Building a career…
Since the birth of civilisation, the world has needed bricklayers and stonemasons. Just think of the many amazing buildings and structures around the world that would not exist without the handiwork of these people: Big Ben, the Taj Mahal, the Great Wall of China, your grandma’s house… The list goes on!
Why is it important? What does it involve?
Building a building is not an easy task. After all, you wouldn’t want just anybody building your new house. Stonemasons and bricklayers are highly-skilled craftspeople and tradespeople who have the ability to transform simple pieces of rock and clay into majestic structures.
These careers are mostly practical and can often be quite creative. Understandably, stonemasons work with stone, and bricklayers deal with bricks. However, both careers have the same objective: setting the chosen material in mortar and creating structures which are structurally sound, functional and aesthetically pleasing.
These roles may require quick, intense and repetitive work. However, great satisfaction can come from seeing the finished product: a building which is going to be standing there for years to come.
Careers in stonemasonry and bricklaying are open to everyone. No specific academic skills are required, and many people enter these professions through apprenticeships. ‘Brickies’ and stonemasons need to be good at working in teams, be comfortable working outdoors and have a natural talent for carrying out practical tasks.
Break it down for me a little bit!
Careers in stonemasonry are all about shaping rough chunks of rock into precise, geometrical shapes that are then set in mortar and used for construction purposes. These guys can work on many different kinds of construction projects, and thus may be required to use a variety of methods and techniques depending on what the client asks for.
For instance, they may use rubble masonry techniques, where roughly dressed stones are set in mortar, or ashlar masonry, where they are precisely cut and skilfully arranged.
Some stonemasons may get involved with the whole construction process. However, many specialise in one area. Banker masons tend to work in workshops, slicing and dicing rocks into simple and complex shapes depending on the building’s design. These guys use specialist tools and techniques, some of which have been used for hundreds of years.
Carvers are the most artistic kinds of stonemason. They use their artistic flair and practical skills to carve stone into intricate designs and flourishes, such as gargoyles and human figures. Fixer masons are the guys who fix the cut stones onto and into buildings. They need a head for heights and specialist skills in manipulating mortar and cement.
Some people even specialise as memorial masons, who carve gravestones, tombs and inscriptions.
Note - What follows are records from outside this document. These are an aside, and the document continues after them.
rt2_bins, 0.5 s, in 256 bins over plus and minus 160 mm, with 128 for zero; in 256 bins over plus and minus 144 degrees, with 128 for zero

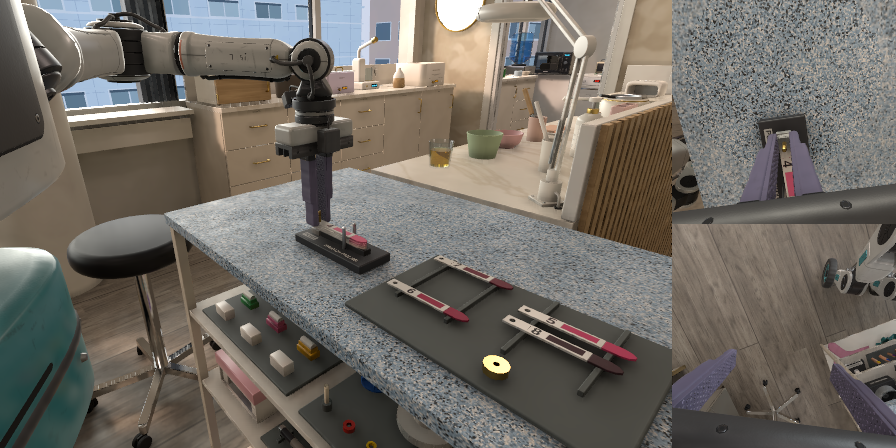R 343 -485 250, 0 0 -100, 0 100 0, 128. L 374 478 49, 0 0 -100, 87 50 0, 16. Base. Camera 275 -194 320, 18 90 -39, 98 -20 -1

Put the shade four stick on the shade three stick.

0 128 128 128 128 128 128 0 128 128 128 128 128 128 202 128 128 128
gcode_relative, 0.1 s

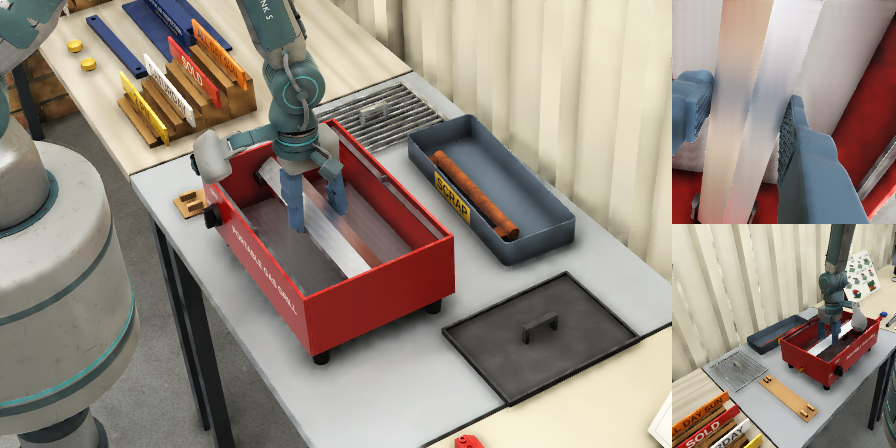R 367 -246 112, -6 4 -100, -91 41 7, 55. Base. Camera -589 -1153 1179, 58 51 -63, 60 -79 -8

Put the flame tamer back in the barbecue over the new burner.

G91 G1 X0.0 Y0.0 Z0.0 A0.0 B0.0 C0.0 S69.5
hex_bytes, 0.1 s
Not only do you need practical skills to undertake a career in stonemasonry, but a detailed knowledge of different stone types and how they can be worked on.
Bricklayers use specialist tools and materials to cut bricks to size, spread mortar and lay bricks, tiles and concrete in a uniform fashion to build structures. Bricklaying is a methodical practice and these jobs also require meticulous planning and preparation before the active bricklaying can be carried out.
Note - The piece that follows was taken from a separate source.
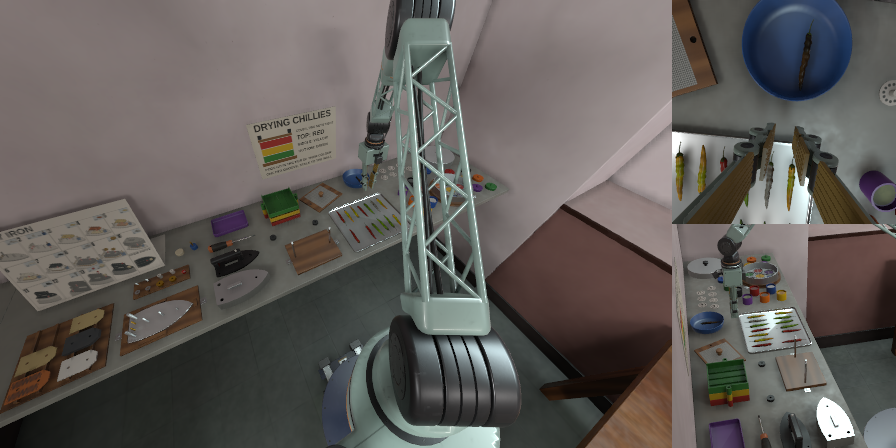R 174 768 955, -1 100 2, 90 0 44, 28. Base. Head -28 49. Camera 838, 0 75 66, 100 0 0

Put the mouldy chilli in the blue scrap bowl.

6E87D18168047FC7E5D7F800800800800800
Brickies may also be required to carry out more technical responsibilities, such as fastening terracotta veneers to the faces of structures using tie wires. Strong practical skills are essential, and, depending on the size of the structure being built, workers may need a good head for heights. Bricklaying work can also be quite physical, so strength and fitness is usually required for the more strenuous work.
Stonemasons are, of course, not to be confused with freemasons, or even stonecutters! Sorry if you’ve been let down by this fact, but we couldn’t lead you on. However, skilled careers in stonemasonry and bricklaying are nothing to be disappointed by, no ‘mortar’ how you look at them!